Re: [PATCH 3/4] mm/tlb, x86/mm: Support invalidating TLB caches for RCU_TABLE_FREE
On Mon, 27 Aug 2018 10:20:45 +0200 Peter Zijlstra wrote: > On Mon, Aug 27, 2018 at 06:09:50PM +1000, Benjamin Herrenschmidt wrote: > > > Sadly our architecture requires a precise match between the page size > > specified in the tlbie instruction and the entry in the TLB or it won't > > be flushed. > > Argh.. OK I see. That is rather unfortunate and does seem to require > something along the lines of tlb_remove_check_page_size_change(). Or we can do better with some more of our own data in mmu_gather, but things that probably few or no other architectures want. I've held off trying to put any crap in generic code because there's other lower hanging fruit still, but I'd really rather just give archs the ability to put their own data in there. I don't really see a downside to it (divergence of course, but the existing proliferation of code is much harder to follow than some data that would be maintained and used purely by the arch, and beats having to implement entirely your own mmu_gather). Thanks, Nick
Re: [PATCH 3/4] mm/tlb, x86/mm: Support invalidating TLB caches for RCU_TABLE_FREE
On Mon, 2018-08-27 at 18:04 +1000, Nicholas Piggin wrote: > > Yes.. I see that. tlb_remove_check_page_size_change() really is a rather > > ugly thing, it can cause loads of TLB flushes. Do you really _have_ to > > do that? The way ARM and x86 work is that using INVLPG in a 4K stride is > > still correct for huge pages, inefficient maybe, but so is flushing > > every other page because 'sparse' transparant-huge-pages. > > It could do that. It requires a tlbie that matches the page size, > so it means 3 sizes. I think possibly even that would be better > than current code, but we could do better if we had a few specific > fields in there. More tlbies ? With the cost of the broadasts on the fabric ? I don't think so.. or I'm not understanding your point... Sadly our architecture requires a precise match between the page size specified in the tlbie instruction and the entry in the TLB or it won't be flushed. Ben.
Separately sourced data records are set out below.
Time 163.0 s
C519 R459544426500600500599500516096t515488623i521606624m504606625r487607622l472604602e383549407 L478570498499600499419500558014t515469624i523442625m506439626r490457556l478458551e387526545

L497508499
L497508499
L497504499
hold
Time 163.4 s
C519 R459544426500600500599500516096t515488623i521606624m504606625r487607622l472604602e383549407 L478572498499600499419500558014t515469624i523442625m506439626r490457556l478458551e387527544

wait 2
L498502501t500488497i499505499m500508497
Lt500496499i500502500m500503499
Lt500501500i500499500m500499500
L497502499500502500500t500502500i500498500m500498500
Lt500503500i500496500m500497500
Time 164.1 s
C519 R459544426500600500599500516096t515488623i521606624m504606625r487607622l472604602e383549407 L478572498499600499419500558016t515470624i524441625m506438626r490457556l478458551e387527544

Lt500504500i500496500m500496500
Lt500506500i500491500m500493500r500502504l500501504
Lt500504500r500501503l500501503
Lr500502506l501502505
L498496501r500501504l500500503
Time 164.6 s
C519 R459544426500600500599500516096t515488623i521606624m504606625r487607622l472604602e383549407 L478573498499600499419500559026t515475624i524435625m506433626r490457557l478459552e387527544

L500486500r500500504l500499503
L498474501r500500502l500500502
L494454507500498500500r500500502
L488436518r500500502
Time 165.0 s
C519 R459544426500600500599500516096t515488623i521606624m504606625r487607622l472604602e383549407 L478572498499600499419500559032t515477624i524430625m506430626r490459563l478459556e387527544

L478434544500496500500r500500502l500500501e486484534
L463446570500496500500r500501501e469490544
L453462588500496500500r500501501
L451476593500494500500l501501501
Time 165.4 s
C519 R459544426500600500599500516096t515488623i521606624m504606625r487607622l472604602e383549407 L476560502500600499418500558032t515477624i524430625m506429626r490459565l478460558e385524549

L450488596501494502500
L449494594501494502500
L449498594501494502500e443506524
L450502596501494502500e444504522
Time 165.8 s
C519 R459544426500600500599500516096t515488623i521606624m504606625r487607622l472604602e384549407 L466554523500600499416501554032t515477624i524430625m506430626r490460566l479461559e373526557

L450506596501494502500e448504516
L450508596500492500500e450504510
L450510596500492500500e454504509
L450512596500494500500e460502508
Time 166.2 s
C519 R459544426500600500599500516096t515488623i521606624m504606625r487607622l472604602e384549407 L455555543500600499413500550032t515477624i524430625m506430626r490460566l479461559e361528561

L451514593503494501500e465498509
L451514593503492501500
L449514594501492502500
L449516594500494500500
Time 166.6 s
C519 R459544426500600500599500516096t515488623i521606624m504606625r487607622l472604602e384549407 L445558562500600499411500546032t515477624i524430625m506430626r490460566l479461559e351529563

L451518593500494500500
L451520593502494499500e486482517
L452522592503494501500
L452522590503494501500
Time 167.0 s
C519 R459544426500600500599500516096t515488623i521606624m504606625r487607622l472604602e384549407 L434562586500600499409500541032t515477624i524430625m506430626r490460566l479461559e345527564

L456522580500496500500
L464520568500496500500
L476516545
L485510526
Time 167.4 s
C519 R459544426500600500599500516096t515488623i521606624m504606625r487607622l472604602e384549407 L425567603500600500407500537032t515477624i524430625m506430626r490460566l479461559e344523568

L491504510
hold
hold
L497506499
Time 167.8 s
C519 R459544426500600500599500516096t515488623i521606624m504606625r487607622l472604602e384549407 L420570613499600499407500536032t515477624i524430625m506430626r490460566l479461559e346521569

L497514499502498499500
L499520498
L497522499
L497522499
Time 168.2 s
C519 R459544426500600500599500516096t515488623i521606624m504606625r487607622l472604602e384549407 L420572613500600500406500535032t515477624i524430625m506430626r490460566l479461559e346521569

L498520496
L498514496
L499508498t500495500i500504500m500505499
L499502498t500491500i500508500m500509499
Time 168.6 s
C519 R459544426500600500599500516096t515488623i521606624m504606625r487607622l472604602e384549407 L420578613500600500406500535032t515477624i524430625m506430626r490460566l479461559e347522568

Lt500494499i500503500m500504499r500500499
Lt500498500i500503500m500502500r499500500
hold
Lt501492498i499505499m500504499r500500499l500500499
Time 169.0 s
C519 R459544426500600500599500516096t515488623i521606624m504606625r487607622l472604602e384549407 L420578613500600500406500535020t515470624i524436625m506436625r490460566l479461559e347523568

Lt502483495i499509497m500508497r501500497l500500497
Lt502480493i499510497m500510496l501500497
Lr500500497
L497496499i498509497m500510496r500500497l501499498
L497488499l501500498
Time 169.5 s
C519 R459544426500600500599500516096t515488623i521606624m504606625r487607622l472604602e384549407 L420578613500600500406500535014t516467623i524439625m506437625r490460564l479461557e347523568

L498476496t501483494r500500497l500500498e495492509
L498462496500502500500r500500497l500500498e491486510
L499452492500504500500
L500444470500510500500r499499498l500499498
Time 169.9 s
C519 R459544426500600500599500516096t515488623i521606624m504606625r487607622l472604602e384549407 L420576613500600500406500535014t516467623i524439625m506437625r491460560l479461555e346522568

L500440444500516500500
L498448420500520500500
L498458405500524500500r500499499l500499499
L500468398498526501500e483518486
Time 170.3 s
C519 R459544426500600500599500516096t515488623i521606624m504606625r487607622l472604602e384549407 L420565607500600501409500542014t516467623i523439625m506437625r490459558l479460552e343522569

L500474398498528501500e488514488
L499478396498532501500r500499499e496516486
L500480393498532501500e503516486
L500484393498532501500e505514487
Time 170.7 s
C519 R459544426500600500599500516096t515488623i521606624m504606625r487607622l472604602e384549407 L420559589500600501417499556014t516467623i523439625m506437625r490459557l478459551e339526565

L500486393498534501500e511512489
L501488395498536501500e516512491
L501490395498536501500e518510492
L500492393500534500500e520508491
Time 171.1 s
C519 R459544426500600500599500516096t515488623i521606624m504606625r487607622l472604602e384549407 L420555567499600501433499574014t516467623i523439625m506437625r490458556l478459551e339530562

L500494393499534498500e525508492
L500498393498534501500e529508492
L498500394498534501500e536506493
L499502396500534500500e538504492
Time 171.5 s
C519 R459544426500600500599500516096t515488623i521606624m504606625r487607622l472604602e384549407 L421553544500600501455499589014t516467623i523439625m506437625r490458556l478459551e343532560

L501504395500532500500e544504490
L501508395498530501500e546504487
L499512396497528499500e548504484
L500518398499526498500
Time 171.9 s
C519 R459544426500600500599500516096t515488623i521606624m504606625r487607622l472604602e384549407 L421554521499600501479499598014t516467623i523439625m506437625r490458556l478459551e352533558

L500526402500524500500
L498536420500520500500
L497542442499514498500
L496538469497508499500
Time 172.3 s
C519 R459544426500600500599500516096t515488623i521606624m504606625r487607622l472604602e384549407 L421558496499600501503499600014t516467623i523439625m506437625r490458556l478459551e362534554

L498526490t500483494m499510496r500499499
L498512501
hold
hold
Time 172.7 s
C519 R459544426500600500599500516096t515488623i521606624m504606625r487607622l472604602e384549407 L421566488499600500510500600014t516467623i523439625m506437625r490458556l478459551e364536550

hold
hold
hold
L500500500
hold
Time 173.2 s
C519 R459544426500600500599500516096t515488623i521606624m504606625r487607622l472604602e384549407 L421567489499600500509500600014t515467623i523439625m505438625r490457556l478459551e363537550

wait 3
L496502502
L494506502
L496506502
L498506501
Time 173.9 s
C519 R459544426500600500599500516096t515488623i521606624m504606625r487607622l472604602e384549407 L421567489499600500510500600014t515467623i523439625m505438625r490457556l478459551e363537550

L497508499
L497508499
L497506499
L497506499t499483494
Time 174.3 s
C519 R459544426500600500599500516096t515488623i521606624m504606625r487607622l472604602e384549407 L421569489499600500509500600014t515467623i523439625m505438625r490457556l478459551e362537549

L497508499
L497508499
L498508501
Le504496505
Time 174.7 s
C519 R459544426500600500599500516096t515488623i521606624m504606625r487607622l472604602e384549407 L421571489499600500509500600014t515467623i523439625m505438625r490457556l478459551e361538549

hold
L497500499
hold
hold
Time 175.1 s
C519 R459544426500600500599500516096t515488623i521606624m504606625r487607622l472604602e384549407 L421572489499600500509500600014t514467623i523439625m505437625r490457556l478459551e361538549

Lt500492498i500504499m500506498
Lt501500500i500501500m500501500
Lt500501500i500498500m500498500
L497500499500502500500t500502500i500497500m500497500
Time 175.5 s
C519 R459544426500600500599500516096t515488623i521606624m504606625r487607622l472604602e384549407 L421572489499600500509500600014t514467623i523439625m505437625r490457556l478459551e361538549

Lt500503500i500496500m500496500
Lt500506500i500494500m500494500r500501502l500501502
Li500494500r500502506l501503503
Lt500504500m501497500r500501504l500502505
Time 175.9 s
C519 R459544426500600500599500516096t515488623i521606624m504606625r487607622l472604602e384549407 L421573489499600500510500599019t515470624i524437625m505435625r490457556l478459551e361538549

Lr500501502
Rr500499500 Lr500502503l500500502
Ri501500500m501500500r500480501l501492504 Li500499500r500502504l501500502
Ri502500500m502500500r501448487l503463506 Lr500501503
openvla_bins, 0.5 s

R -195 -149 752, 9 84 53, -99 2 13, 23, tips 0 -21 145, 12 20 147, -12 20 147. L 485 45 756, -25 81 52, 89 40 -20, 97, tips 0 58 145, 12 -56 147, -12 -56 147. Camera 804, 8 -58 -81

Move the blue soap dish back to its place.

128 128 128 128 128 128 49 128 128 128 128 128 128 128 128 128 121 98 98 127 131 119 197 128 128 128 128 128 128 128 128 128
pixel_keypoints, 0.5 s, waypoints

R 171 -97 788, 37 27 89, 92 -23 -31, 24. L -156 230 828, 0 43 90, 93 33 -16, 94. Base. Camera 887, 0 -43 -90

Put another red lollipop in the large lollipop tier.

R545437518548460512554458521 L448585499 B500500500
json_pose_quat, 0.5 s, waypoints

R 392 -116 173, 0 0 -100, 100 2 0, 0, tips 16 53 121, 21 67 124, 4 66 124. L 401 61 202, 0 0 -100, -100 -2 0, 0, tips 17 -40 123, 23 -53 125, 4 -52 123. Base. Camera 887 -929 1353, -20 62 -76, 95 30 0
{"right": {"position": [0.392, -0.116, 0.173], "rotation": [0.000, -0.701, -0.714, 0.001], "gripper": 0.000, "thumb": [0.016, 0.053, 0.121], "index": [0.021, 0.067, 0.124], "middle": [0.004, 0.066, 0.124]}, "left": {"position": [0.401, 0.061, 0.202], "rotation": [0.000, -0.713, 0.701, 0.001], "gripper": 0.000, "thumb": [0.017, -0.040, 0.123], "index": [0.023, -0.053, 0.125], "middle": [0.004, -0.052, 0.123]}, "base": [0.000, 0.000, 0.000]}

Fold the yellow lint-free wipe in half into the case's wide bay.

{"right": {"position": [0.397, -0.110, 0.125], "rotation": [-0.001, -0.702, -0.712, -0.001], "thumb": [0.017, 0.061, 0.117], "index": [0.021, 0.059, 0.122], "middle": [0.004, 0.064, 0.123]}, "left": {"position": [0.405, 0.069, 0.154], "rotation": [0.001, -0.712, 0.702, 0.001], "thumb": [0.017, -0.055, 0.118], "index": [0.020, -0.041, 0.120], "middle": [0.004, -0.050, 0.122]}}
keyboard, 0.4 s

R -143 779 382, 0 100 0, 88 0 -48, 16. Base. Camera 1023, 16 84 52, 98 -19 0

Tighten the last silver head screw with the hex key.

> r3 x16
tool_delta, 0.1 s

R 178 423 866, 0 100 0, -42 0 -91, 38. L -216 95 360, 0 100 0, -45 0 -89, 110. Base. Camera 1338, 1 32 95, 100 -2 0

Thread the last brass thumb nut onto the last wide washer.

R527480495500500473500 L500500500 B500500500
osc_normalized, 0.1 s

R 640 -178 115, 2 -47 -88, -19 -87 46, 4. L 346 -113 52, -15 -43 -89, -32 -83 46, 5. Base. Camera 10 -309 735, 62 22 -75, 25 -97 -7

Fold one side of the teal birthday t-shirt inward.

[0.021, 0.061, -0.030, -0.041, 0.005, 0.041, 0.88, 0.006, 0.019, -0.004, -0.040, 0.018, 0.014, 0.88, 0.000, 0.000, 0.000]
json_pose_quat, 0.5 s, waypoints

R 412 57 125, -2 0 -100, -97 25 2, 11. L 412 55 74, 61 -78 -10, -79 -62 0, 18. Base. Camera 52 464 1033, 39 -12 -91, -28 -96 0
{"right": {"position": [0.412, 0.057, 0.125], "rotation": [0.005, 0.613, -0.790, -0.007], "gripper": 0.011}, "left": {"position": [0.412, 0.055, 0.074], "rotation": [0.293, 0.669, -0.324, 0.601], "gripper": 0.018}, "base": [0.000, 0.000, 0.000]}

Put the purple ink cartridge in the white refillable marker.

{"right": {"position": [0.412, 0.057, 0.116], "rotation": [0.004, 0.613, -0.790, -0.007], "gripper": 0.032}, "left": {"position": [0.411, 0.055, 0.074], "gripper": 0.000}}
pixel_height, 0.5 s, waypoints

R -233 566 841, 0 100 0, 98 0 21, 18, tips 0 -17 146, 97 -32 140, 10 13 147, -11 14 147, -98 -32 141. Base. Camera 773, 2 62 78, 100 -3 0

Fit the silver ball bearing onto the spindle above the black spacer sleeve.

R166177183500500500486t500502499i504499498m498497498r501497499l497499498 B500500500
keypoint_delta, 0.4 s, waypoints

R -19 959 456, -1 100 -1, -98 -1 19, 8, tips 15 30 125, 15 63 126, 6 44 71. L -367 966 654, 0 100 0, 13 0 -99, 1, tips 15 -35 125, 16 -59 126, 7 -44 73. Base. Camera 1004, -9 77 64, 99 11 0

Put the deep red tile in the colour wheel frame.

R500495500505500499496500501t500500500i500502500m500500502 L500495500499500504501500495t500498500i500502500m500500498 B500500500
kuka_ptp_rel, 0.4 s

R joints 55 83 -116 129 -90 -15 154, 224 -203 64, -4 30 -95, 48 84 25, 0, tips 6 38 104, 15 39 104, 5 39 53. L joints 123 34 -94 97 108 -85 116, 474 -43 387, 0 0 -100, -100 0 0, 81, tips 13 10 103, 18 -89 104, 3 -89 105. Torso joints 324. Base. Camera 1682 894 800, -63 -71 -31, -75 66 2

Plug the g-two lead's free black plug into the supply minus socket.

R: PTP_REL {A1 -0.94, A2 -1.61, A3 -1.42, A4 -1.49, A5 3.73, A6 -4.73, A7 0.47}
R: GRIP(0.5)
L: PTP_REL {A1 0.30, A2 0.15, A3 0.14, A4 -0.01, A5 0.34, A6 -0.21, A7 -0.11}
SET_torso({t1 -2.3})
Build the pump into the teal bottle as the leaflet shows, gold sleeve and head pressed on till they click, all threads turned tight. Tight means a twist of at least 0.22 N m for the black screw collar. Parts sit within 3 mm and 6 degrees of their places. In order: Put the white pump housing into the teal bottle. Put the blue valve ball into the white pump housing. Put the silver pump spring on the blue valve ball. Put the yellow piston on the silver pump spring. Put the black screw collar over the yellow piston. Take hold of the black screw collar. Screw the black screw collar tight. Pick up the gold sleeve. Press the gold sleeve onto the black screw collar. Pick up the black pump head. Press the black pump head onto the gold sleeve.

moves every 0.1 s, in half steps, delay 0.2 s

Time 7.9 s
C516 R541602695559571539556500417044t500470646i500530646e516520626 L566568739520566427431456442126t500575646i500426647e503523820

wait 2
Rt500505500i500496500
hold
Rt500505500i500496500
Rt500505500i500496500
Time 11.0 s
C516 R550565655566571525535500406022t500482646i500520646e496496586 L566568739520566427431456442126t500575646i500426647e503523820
Re: [PATCH 3/4] mm/tlb, x86/mm: Support invalidating TLB caches for RCU_TABLE_FREE
On Mon, Aug 27, 2018 at 06:09:50PM +1000, Benjamin Herrenschmidt wrote: > Sadly our architecture requires a precise match between the page size > specified in the tlbie instruction and the entry in the TLB or it won't > be flushed. Argh.. OK I see. That is rather unfortunate and does seem to require something along the lines of tlb_remove_check_page_size_change().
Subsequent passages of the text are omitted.